Mabel and Frank were married for 12 years before their divorce last year. When they were first married, Mabel purchased a life insurance policy naming Frank as the insured. She named herself as the policy beneficiary. As a couple, they also owned a homeowner’s insurance policy on their home. The home was titled joint tenants with right of survivorship (JTWROS). Although Frank gave up his interest in the home when they divorced, they did not change these policies.

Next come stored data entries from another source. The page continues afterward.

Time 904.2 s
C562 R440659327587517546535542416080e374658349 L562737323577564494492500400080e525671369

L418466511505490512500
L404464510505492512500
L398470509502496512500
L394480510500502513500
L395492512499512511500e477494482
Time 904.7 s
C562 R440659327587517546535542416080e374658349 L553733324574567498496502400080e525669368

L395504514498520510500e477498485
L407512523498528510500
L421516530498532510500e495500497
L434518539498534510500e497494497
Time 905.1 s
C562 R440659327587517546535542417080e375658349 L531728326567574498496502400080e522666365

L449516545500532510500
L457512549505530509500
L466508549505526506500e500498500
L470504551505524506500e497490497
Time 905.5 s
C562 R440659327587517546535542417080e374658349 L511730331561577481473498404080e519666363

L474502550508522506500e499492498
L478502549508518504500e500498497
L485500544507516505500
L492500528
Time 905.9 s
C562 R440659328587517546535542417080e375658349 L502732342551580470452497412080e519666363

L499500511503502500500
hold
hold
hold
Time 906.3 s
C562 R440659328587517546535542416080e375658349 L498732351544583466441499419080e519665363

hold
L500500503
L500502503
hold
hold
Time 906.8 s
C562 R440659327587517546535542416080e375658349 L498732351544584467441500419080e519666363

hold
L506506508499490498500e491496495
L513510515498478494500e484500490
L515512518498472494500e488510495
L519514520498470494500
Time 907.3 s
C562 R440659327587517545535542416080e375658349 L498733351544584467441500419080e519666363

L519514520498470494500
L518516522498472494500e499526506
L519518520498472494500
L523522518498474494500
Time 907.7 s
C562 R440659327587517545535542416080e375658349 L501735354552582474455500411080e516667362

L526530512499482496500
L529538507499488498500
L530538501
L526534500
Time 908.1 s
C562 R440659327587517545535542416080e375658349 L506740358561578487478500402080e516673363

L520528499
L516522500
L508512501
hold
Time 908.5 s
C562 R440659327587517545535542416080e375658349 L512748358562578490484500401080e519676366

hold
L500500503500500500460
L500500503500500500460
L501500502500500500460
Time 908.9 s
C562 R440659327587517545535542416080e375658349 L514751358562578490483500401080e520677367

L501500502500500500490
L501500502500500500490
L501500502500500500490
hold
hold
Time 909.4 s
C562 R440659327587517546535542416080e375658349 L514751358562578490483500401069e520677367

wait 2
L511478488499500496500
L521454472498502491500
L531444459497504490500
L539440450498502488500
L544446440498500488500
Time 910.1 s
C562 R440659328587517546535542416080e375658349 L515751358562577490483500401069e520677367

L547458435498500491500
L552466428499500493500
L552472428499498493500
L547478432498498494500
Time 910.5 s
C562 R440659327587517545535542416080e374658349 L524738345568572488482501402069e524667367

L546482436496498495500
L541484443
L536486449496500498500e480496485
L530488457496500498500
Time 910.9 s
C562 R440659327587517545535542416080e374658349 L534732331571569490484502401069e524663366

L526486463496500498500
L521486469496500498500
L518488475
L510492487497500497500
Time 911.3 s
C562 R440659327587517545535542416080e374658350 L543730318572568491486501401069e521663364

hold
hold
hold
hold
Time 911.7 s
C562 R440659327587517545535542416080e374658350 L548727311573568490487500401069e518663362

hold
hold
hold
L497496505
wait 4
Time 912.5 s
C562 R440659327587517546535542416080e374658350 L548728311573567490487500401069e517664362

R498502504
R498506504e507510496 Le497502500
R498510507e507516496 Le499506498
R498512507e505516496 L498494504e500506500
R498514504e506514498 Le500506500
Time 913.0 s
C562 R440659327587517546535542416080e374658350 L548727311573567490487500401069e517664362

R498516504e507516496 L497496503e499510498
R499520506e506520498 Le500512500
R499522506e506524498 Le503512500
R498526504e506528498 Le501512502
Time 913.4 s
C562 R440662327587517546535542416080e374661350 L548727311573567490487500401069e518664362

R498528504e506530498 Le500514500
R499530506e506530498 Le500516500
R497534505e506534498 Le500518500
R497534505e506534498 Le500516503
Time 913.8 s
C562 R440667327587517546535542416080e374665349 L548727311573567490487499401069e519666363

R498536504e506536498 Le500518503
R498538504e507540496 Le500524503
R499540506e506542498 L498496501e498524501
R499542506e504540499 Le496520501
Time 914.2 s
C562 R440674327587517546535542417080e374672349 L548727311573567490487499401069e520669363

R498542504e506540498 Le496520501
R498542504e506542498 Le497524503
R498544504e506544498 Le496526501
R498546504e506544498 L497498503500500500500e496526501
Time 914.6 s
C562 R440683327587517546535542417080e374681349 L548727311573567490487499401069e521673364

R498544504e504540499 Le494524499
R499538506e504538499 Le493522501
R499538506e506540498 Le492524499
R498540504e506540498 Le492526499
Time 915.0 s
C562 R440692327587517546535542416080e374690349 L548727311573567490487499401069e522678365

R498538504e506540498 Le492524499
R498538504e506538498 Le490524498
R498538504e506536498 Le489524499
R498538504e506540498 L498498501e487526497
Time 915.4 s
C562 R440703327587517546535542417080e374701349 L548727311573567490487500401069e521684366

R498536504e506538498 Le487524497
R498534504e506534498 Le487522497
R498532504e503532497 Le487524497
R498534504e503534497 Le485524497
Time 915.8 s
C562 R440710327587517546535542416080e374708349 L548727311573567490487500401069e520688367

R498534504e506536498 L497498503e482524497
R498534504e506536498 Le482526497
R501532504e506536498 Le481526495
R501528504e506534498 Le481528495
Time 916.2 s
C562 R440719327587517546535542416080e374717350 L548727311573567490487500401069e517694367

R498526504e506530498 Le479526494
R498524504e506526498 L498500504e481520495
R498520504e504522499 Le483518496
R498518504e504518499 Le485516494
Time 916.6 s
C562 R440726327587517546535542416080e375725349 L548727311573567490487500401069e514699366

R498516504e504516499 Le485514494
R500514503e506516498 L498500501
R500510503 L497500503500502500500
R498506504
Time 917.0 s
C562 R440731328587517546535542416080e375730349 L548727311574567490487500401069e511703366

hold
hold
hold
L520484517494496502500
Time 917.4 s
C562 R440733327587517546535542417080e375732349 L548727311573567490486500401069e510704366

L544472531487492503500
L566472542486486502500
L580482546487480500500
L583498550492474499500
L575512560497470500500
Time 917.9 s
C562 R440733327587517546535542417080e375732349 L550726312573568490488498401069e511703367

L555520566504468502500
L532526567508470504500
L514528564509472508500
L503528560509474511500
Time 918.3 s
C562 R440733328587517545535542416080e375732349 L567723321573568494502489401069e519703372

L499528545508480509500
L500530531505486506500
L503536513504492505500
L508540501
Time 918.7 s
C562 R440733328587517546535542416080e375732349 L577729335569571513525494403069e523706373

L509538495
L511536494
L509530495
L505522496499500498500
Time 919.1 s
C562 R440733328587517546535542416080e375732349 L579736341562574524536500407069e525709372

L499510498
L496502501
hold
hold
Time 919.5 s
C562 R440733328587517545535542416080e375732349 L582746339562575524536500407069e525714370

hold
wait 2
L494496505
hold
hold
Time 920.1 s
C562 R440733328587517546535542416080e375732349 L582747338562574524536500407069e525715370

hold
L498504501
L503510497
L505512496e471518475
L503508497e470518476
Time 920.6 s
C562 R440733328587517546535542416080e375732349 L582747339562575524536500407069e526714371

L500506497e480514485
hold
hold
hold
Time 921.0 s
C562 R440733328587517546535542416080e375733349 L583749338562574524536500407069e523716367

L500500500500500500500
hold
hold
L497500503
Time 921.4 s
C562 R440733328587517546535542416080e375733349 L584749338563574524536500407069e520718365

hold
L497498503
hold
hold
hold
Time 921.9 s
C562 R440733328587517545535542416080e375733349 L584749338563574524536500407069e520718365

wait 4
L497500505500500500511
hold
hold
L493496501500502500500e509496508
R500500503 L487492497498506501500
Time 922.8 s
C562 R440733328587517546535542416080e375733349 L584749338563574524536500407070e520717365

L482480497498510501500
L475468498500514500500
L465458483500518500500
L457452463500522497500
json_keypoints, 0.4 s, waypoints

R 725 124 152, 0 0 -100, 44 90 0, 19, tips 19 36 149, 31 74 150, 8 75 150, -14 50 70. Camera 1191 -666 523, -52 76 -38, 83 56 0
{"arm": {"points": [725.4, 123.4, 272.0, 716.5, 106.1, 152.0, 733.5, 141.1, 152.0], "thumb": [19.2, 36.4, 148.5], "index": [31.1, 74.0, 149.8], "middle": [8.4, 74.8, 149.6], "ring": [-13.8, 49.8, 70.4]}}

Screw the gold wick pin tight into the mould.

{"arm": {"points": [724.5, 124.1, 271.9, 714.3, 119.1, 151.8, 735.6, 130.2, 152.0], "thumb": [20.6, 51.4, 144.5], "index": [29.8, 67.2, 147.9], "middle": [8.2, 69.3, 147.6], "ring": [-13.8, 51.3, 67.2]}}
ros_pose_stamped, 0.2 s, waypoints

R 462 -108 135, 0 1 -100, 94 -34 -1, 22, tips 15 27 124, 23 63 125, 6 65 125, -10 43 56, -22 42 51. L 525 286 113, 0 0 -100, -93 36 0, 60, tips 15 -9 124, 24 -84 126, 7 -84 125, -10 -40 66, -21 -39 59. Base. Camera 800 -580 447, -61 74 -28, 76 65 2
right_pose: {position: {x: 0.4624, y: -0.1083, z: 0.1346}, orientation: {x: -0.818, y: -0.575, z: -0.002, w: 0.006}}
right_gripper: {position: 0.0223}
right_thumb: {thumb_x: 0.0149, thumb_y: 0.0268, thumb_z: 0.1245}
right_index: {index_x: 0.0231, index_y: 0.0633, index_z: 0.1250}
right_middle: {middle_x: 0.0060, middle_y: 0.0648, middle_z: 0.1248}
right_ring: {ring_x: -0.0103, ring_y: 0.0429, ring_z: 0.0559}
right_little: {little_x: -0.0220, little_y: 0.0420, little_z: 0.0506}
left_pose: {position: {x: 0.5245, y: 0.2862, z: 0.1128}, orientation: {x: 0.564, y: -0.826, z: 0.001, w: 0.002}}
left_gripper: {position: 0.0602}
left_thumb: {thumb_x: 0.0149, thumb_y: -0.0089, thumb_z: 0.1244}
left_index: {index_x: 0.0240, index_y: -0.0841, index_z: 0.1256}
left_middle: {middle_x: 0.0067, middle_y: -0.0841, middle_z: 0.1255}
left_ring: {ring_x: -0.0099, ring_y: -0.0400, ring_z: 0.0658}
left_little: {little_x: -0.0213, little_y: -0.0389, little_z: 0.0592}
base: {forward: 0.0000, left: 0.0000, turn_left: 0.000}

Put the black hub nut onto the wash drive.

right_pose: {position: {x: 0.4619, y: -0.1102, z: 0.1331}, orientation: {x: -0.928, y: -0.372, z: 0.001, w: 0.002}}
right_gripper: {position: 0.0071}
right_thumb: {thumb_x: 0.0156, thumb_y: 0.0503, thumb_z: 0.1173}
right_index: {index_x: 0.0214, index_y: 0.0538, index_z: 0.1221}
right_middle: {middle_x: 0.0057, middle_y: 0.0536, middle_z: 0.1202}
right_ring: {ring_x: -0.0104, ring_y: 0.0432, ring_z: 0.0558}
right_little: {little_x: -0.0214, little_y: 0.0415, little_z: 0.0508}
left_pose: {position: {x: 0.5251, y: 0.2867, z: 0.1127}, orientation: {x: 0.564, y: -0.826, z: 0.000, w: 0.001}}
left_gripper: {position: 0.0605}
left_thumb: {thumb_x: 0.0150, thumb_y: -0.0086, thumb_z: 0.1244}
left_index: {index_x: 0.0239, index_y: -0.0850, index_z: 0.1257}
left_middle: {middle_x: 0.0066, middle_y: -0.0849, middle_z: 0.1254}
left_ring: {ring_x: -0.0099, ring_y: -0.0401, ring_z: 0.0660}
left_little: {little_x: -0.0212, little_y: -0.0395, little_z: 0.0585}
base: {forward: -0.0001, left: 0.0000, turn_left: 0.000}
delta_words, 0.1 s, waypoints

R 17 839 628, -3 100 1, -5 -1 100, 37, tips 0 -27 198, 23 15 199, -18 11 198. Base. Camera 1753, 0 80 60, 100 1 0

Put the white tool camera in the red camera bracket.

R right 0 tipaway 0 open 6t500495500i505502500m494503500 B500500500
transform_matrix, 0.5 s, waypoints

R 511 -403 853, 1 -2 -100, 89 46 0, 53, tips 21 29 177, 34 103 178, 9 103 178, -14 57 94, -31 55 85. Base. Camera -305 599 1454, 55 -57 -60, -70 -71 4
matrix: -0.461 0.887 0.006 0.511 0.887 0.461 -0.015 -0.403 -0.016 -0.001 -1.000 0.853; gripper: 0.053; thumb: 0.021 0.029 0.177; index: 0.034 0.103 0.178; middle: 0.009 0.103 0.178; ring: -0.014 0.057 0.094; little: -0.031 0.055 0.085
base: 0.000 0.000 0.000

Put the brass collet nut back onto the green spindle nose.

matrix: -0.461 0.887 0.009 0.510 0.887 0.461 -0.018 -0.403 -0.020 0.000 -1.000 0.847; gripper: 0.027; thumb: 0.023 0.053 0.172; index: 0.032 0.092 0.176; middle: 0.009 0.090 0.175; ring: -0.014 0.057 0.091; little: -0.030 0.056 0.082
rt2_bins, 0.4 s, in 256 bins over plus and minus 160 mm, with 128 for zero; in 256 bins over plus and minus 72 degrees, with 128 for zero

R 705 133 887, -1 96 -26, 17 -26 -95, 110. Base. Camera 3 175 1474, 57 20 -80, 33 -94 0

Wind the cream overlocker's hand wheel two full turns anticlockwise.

Unfortunately, a series of negative events has since transpired. Six weeks ago, Frank died. The insurance company paid Mabel the face value of the life insurance policy. Frank’s new wife protested the payment by claiming that Mabel did not have an insurable interest in Frank at the time of death and, as such, Mabel was not eligible to receive payment. Around the same time, Mabel’s home (the one she owned jointly with Frank) burned down. Frank’s new wife filed a claim for Frank’s share of the insurance proceeds. In which situation will the insurance company side with Frank’s new wife?

A

Unfortunately for Frank’s new wife, the insurance company will rule against her on both issues. First, an insurable interest in a life insurance contract only needs to exist at the time the policy is issued. Second, at the time of the house fire, neither Frank nor his new wife had an insurable interest in the property. For these reasons, Mabel was entitled to receive the life insurance policy payment and reimbursement for the home fire.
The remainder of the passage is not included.